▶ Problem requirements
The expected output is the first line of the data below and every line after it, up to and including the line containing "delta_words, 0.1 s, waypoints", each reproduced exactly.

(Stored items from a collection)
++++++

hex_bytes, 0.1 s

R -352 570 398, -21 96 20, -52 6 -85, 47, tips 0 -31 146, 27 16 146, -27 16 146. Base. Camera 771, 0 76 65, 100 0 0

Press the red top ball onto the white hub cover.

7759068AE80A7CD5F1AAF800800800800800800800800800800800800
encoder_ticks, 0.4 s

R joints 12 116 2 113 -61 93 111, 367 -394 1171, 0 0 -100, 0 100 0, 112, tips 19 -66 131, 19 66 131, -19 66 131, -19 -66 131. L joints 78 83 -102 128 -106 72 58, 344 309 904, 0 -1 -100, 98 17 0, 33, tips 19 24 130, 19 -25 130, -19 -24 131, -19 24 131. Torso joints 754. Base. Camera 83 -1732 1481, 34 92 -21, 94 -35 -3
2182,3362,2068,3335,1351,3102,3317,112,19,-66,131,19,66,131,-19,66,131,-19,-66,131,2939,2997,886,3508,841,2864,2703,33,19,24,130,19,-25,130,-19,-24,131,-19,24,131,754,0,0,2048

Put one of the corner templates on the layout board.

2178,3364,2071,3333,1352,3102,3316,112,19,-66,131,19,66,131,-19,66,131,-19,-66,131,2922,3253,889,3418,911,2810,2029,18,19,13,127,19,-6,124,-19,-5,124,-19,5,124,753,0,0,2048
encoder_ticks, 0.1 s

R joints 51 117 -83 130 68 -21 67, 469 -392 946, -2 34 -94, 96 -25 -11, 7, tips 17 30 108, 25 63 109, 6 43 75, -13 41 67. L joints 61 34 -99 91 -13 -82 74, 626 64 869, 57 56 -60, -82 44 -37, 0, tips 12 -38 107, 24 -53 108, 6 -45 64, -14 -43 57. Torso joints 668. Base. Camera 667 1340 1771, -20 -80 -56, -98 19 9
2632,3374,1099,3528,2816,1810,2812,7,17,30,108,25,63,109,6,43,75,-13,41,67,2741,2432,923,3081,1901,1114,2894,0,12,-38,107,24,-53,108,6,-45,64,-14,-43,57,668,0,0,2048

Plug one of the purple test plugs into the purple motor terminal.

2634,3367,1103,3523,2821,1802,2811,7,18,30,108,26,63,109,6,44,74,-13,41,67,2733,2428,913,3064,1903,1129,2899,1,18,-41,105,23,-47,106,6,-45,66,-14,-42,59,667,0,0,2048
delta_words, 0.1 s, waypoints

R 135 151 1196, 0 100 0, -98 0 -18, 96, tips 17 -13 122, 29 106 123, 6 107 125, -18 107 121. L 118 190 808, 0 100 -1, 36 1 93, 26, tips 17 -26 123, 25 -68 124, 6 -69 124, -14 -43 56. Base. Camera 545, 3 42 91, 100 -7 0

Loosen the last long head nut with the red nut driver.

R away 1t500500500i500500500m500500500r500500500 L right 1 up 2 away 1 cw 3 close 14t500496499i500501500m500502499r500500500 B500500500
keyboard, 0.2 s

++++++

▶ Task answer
hex_bytes, 0.1 s

R -352 570 398, -21 96 20, -52 6 -85, 47, tips 0 -31 146, 27 16 146, -27 16 146. Base. Camera 771, 0 76 65, 100 0 0

Press the red top ball onto the white hub cover.

7759068AE80A7CD5F1AAF800800800800800800800800800800800800
encoder_ticks, 0.4 s

R joints 12 116 2 113 -61 93 111, 367 -394 1171, 0 0 -100, 0 100 0, 112, tips 19 -66 131, 19 66 131, -19 66 131, -19 -66 131. L joints 78 83 -102 128 -106 72 58, 344 309 904, 0 -1 -100, 98 17 0, 33, tips 19 24 130, 19 -25 130, -19 -24 131, -19 24 131. Torso joints 754. Base. Camera 83 -1732 1481, 34 92 -21, 94 -35 -3
2182,3362,2068,3335,1351,3102,3317,112,19,-66,131,19,66,131,-19,66,131,-19,-66,131,2939,2997,886,3508,841,2864,2703,33,19,24,130,19,-25,130,-19,-24,131,-19,24,131,754,0,0,2048

Put one of the corner templates on the layout board.

2178,3364,2071,3333,1352,3102,3316,112,19,-66,131,19,66,131,-19,66,131,-19,-66,131,2922,3253,889,3418,911,2810,2029,18,19,13,127,19,-6,124,-19,-5,124,-19,5,124,753,0,0,2048
encoder_ticks, 0.1 s

R joints 51 117 -83 130 68 -21 67, 469 -392 946, -2 34 -94, 96 -25 -11, 7, tips 17 30 108, 25 63 109, 6 43 75, -13 41 67. L joints 61 34 -99 91 -13 -82 74, 626 64 869, 57 56 -60, -82 44 -37, 0, tips 12 -38 107, 24 -53 108, 6 -45 64, -14 -43 57. Torso joints 668. Base. Camera 667 1340 1771, -20 -80 -56, -98 19 9
2632,3374,1099,3528,2816,1810,2812,7,17,30,108,25,63,109,6,43,75,-13,41,67,2741,2432,923,3081,1901,1114,2894,0,12,-38,107,24,-53,108,6,-45,64,-14,-43,57,668,0,0,2048

Plug one of the purple test plugs into the purple motor terminal.

2634,3367,1103,3523,2821,1802,2811,7,18,30,108,26,63,109,6,44,74,-13,41,67,2733,2428,913,3064,1903,1129,2899,1,18,-41,105,23,-47,106,6,-45,66,-14,-42,59,667,0,0,2048
delta_words, 0.1 s, waypoints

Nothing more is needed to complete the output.